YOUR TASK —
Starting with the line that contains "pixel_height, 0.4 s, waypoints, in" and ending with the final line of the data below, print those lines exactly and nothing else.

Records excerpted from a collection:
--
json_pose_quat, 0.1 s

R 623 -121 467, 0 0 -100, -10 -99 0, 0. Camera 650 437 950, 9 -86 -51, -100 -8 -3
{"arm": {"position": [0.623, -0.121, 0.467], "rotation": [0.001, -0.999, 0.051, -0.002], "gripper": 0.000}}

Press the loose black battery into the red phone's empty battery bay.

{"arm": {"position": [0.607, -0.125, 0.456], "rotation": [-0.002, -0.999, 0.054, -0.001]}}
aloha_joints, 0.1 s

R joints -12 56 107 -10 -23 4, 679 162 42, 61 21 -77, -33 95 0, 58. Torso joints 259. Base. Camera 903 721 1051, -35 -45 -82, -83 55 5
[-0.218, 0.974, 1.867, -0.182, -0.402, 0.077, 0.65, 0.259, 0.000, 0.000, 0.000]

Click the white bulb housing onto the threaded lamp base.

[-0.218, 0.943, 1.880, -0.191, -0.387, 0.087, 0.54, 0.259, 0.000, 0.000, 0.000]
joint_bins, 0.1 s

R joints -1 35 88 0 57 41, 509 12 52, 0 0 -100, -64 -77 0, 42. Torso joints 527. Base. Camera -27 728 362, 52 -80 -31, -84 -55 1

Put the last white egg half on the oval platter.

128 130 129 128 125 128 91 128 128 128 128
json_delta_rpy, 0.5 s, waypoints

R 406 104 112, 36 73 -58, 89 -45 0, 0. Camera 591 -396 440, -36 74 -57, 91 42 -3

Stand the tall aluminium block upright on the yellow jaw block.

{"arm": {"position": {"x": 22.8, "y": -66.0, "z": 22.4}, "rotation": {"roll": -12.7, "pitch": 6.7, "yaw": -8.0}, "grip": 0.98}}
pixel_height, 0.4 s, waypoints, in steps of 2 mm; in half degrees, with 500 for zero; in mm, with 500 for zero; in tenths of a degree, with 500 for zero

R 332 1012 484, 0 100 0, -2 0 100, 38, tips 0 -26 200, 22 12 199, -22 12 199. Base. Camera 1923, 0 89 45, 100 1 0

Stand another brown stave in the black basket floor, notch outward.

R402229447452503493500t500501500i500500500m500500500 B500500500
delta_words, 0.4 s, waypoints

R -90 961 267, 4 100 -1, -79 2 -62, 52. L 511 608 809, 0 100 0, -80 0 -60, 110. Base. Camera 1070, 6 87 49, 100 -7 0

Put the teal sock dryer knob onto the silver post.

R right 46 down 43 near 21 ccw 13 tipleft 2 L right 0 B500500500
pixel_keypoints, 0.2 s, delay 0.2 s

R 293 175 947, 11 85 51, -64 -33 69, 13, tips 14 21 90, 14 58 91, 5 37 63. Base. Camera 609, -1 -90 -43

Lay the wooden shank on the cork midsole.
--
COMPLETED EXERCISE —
pixel_height, 0.4 s, waypoints, in steps of 2 mm; in half degrees, with 500 for zero; in mm, with 500 for zero; in tenths of a degree, with 500 for zero

R 332 1012 484, 0 100 0, -2 0 100, 38, tips 0 -26 200, 22 12 199, -22 12 199. Base. Camera 1923, 0 89 45, 100 1 0

Stand another brown stave in the black basket floor, notch outward.

R402229447452503493500t500501500i500500500m500500500 B500500500
delta_words, 0.4 s, waypoints

R -90 961 267, 4 100 -1, -79 2 -62, 52. L 511 608 809, 0 100 0, -80 0 -60, 110. Base. Camera 1070, 6 87 49, 100 -7 0

Put the teal sock dryer knob onto the silver post.

R right 46 down 43 near 21 ccw 13 tipleft 2 L right 0 B500500500
pixel_keypoints, 0.2 s, delay 0.2 s

R 293 175 947, 11 85 51, -64 -33 69, 13, tips 14 21 90, 14 58 91, 5 37 63. Base. Camera 609, -1 -90 -43

Lay the wooden shank on the cork midsole.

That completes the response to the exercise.